Quando os combustíveis fósseis tiverem um preço real, embutindo os custos de impactos ambientais, fontes renováveis poderão se viabilizar mais rapidamente. Adotado por empresas como Microsoft e American Electric Power, uma das principais geradoras de energia dos Estados Unidos, o modelo está favorecendo tecnologias para emissão zero em lugar das velhas opções mais sujas. E também ajuda a justificar internamente a prioridade de recursos para o aumento da eficiência, via controle de carbono, com corte de gastos para a corporação como um todo.
Experiências nesta linha foram mapeadas pelo Carbon Disclosure Project (CDP) para orientar investidores no mundo. Em outubro, a organização divulgou novo relatório anual sobre a realidade das empresas brasileiras quanto ao controle climático. “No Brasil, o olhar está no curto prazo, porque não se sabe o que virá pela frente após cinco anos, no ambiente de regulações”, analisa Frances Way, chefe do escritório de operações do CDP. Com investimento de R$ 3,7 bilhões em iniciativas para diminuir gases-estufa, o total das companhias consultadas obteve ganhos financeiros de R$ 118,7 milhões em 2014. Mas há uma má notícia: em relação ao ano anterior, o desempenho piorou, porque a seca prolongada forçou o uso de energia termelétrica, com maior lançamento de carbono na atmosfera.
O problema hídrico atingiu em cheio os resultados do Grupo AES Brasil, que gera e distribui energia em São Paulo e registrou expressivo aumento das emissões de gases de efeito estufa desde 2011. Em três anos, a elevação foi de 218% em apenas uma das empresas do conglomerado, a AES Eletropaulo. “Para atingir a meta corporativa de reduzir 10% do carbono até 2016, será necessário empenho na diversificação energética para diminuir a dependência de termelétricas”, afirma Lais Drezza, pesquisadora da Faculdade de Economia, Administração e Contabilidade (FEA), da Universidade de São Paulo.
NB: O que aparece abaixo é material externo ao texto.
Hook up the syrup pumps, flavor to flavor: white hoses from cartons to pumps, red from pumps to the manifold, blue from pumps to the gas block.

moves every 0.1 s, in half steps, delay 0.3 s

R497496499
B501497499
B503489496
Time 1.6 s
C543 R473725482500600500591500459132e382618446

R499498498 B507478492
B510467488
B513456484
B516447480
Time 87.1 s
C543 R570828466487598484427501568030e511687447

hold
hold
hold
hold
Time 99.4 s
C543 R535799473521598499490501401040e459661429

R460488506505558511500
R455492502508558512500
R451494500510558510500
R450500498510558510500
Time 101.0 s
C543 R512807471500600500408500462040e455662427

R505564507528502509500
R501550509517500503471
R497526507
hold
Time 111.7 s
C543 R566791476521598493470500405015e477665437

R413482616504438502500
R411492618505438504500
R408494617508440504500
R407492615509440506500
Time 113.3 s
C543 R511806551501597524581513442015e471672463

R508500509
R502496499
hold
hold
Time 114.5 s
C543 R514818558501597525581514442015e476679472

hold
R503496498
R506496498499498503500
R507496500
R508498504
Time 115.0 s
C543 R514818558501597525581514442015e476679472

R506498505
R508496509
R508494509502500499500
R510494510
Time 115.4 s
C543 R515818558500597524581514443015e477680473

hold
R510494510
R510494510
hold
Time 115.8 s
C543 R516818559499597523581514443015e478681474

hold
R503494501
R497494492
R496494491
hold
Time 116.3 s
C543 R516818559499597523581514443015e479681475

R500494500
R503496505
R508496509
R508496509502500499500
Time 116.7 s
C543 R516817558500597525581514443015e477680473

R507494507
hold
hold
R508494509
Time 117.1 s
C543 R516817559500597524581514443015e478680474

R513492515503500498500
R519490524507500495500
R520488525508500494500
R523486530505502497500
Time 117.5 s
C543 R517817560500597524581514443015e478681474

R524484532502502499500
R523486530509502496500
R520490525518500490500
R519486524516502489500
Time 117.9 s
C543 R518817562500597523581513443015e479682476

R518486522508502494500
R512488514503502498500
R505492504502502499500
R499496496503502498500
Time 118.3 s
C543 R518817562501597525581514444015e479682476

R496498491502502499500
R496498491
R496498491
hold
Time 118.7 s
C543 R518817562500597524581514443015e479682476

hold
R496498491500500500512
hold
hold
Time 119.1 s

O trabalho compõe o diagnóstico realizado pela instituição, na disciplina “Estratégia Empresarial e Mudanças Climáticas”. “Avanços para o corte de emissões são incontestáveis, mas, se dependermos de um consenso global entre os países para agir com maior ênfase, o processo ficará difícil”, reconhece o professor Jacques Marcovitch, coordenador do projeto, na FEA. Ele aposta na pressão de consumidores e mercados e reforça que a inovação é chave para a competitividade, no contexto da mudança climática.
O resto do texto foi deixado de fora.